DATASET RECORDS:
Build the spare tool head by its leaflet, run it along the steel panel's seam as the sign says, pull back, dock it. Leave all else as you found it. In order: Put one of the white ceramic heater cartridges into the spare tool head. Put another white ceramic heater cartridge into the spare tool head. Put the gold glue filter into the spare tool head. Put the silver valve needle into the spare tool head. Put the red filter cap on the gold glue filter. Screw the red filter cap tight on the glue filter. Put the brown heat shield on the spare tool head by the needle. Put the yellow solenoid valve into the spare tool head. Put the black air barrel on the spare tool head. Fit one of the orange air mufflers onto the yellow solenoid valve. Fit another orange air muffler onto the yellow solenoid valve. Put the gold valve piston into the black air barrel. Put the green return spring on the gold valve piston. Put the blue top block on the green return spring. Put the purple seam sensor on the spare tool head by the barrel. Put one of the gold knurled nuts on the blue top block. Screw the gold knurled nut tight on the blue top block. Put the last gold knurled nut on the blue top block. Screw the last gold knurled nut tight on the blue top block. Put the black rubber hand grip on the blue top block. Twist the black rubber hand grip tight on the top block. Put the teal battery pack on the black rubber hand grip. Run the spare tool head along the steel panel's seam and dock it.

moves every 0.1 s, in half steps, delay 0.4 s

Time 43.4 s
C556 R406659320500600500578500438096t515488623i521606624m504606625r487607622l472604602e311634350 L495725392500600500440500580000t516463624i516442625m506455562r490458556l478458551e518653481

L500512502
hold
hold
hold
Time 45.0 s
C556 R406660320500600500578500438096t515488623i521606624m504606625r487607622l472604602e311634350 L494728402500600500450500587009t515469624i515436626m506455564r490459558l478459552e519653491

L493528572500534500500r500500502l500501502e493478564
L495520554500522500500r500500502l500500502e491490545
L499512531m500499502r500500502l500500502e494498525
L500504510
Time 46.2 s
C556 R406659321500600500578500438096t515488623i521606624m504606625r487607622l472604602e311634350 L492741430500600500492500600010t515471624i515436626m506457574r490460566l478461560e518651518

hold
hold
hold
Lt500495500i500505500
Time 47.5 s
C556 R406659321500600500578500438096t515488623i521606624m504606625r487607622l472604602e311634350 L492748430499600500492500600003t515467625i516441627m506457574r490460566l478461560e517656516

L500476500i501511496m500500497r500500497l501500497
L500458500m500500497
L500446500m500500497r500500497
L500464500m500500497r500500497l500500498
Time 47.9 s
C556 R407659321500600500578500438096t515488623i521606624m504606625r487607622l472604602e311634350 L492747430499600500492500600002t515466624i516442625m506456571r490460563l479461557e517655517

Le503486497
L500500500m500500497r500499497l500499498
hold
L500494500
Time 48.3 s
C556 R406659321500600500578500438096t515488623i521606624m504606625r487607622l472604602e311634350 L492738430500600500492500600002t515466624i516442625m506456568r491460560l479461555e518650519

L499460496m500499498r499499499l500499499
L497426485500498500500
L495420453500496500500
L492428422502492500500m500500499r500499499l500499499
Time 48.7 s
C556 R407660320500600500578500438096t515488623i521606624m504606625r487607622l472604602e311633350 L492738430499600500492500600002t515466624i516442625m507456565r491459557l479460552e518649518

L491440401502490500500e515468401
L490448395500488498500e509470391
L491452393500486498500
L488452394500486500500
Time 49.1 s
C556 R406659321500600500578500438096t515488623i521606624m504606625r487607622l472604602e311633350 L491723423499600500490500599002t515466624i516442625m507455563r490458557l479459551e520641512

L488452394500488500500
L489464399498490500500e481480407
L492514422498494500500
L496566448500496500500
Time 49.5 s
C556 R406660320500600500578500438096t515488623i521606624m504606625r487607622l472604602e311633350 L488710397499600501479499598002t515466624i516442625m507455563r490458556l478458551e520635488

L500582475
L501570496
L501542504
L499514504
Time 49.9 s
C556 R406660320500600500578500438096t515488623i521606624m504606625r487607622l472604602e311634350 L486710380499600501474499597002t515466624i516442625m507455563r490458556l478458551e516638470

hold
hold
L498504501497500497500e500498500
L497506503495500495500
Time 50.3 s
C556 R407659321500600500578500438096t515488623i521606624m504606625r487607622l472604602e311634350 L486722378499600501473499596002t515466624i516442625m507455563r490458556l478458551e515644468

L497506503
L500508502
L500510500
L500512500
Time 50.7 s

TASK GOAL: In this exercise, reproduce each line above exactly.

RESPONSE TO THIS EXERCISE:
Build the spare tool head by its leaflet, run it along the steel panel's seam as the sign says, pull back, dock it. Leave all else as you found it. In order: Put one of the white ceramic heater cartridges into the spare tool head. Put another white ceramic heater cartridge into the spare tool head. Put the gold glue filter into the spare tool head. Put the silver valve needle into the spare tool head. Put the red filter cap on the gold glue filter. Screw the red filter cap tight on the glue filter. Put the brown heat shield on the spare tool head by the needle. Put the yellow solenoid valve into the spare tool head. Put the black air barrel on the spare tool head. Fit one of the orange air mufflers onto the yellow solenoid valve. Fit another orange air muffler onto the yellow solenoid valve. Put the gold valve piston into the black air barrel. Put the green return spring on the gold valve piston. Put the blue top block on the green return spring. Put the purple seam sensor on the spare tool head by the barrel. Put one of the gold knurled nuts on the blue top block. Screw the gold knurled nut tight on the blue top block. Put the last gold knurled nut on the blue top block. Screw the last gold knurled nut tight on the blue top block. Put the black rubber hand grip on the blue top block. Twist the black rubber hand grip tight on the top block. Put the teal battery pack on the black rubber hand grip. Run the spare tool head along the steel panel's seam and dock it.

moves every 0.1 s, in half steps, delay 0.4 s

Time 43.4 s
C556 R406659320500600500578500438096t515488623i521606624m504606625r487607622l472604602e311634350 L495725392500600500440500580000t516463624i516442625m506455562r490458556l478458551e518653481

L500512502
hold
hold
hold
Time 45.0 s
C556 R406660320500600500578500438096t515488623i521606624m504606625r487607622l472604602e311634350 L494728402500600500450500587009t515469624i515436626m506455564r490459558l478459552e519653491

L493528572500534500500r500500502l500501502e493478564
L495520554500522500500r500500502l500500502e491490545
L499512531m500499502r500500502l500500502e494498525
L500504510
Time 46.2 s
C556 R406659321500600500578500438096t515488623i521606624m504606625r487607622l472604602e311634350 L492741430500600500492500600010t515471624i515436626m506457574r490460566l478461560e518651518

hold
hold
hold
Lt500495500i500505500
Time 47.5 s
C556 R406659321500600500578500438096t515488623i521606624m504606625r487607622l472604602e311634350 L492748430499600500492500600003t515467625i516441627m506457574r490460566l478461560e517656516

L500476500i501511496m500500497r500500497l501500497
L500458500m500500497
L500446500m500500497r500500497
L500464500m500500497r500500497l500500498
Time 47.9 s
C556 R407659321500600500578500438096t515488623i521606624m504606625r487607622l472604602e311634350 L492747430499600500492500600002t515466624i516442625m506456571r490460563l479461557e517655517

Le503486497
L500500500m500500497r500499497l500499498
hold
L500494500
Time 48.3 s
C556 R406659321500600500578500438096t515488623i521606624m504606625r487607622l472604602e311634350 L492738430500600500492500600002t515466624i516442625m506456568r491460560l479461555e518650519

L499460496m500499498r499499499l500499499
L497426485500498500500
L495420453500496500500
L492428422502492500500m500500499r500499499l500499499
Time 48.7 s
C556 R407660320500600500578500438096t515488623i521606624m504606625r487607622l472604602e311633350 L492738430499600500492500600002t515466624i516442625m507456565r491459557l479460552e518649518

L491440401502490500500e515468401
L490448395500488498500e509470391
L491452393500486498500
L488452394500486500500
Time 49.1 s
C556 R406659321500600500578500438096t515488623i521606624m504606625r487607622l472604602e311633350 L491723423499600500490500599002t515466624i516442625m507455563r490458557l479459551e520641512

L488452394500488500500
L489464399498490500500e481480407
L492514422498494500500
L496566448500496500500
Time 49.5 s
C556 R406660320500600500578500438096t515488623i521606624m504606625r487607622l472604602e311633350 L488710397499600501479499598002t515466624i516442625m507455563r490458556l478458551e520635488

L500582475
L501570496
L501542504
L499514504
Time 49.9 s
C556 R406660320500600500578500438096t515488623i521606624m504606625r487607622l472604602e311634350 L486710380499600501474499597002t515466624i516442625m507455563r490458556l478458551e516638470

hold
hold
L498504501497500497500e500498500
L497506503495500495500
Time 50.3 s
C556 R407659321500600500578500438096t515488623i521606624m504606625r487607622l472604602e311634350 L486722378499600501473499596002t515466624i516442625m507455563r490458556l478458551e515644468

L497506503
L500508502
L500510500
L500512500
Time 50.7 s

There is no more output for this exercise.